Posted by wendy b. on June 11, 2002, at 1:33:10

In reply to Re: drugs and manic switches, posted by judy1 on June 10, 2002, at 14:33:22

> So in a case like Wendy's, for example, when she was on Zoloft for awhile and was then diagnosed with
> bipolar? In your opinion, does that mean Zoloft had a manic switch, and maybe it was caused by the drug? I
> really thought it was hereditary and that you sort of had it all your life--it didn't just show up one day. (That's only
> because the folks I know who had it had parents with it.)
>
> I totally agree with you that there is a genetic base, (and I don't know Wendy's history, sorry). When I first entered the STEP-BD program, that was one of the first questions asked- any parents/siblings diagnosed bipolar? So, yes, if one is genetically predisposed and is triggered by a med then you can be pretty certain that person has bipolar disorder. But, until that person has a hypomanic or manic episode without a medication trigger (prednisone is another big culprit in triggering mania), they CANNOT be officially diagnosed with bipolar disorder. So if that was my story, I would not take mood stabilizers or anti-psychotics in anticipation of another episode. I would prefer to be spared all those nasty side-effects and what about decisions like having a child or even the stigma of such a label? Sorry for going on.... Take care, Judy
> P.S. Usually when there is a manic reaction to an AD it happens in the first few days (if there is no mood stabilizer in place). For example, I took 20 mg of prozac for 2 days then spent the next week in a psych ward trying to get a psychotic manic episode stabilized)


Hi there,

Since my case is being spoken about, and it crosses over with Judy's post on Social re: the seeming over-diagnosis of BP disorder in the last decade or so, thought I'd just explain a little more about my history and diagnosis.

I was never dx'd for a mood disorder when I was prescribed Zoloft by my GYN. He prescribed it for my irritability and anger, which were causing major problems in my home and work lives. We had tried various OCs and progestin suppositories (which I couldn't stand!), and those treatments didn't work.

As I mentioned in another post on this thread, the Zoloft lifted some of the daily anxiety I had experienced since childhood, but hadn't known was there because I had never remembered anything else EXCEPT the fact that the ground was always moving under my feet, as it were, and that security was a thing for other people, mostly princesses and movie queens, but not me. (Beardy, I know my grammar sucks at this point, but I will continue anyway...) So the Zoloft was enlightening in that way.

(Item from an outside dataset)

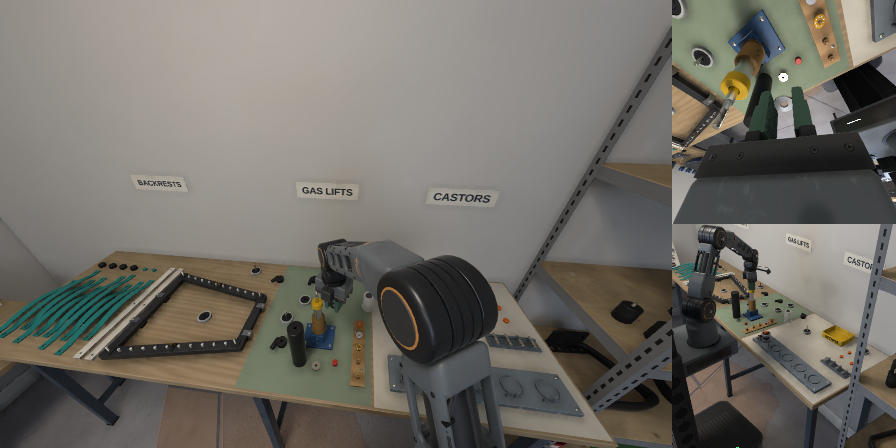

It didn't instigate a manic or hypomanic incident for several years. It's possible that in about the 3rd year, I may have pushed over the tolerance level, because I became hypomanic at a dose of 200 mg a day. I had increased the dose with my GYN's approval, since I felt the Zoloft wasn't doing anything for me anymore. I was going through an awful time at work, and was referred to the present pdoc, who took the full history. She dx'd the bipolar based on my history more than anything else, such as the reaction to the Zoloft (although she did take me off it right away), and a father bipolar with comorbid alcoholism, mother with depression. I have responded well to Neurontin as the mood-stabilizer, and Wellbutrin as the AD, a combination unlikely to push me into hypomania. Though there are times (such as now) when I feel the hypomania creeping in, as long as I am diligent with the Neurontin, I am ok.

My tendency is to the lower end of the bipolar sin wave, i.e. depression. I can get hypomanic, but my biggest swings have tended to be downward ones, you know, periods of crying every night at bedtime, waking up crying, etc.

Don't know if that clarified anything, Beardy, but that's it in a nutshell.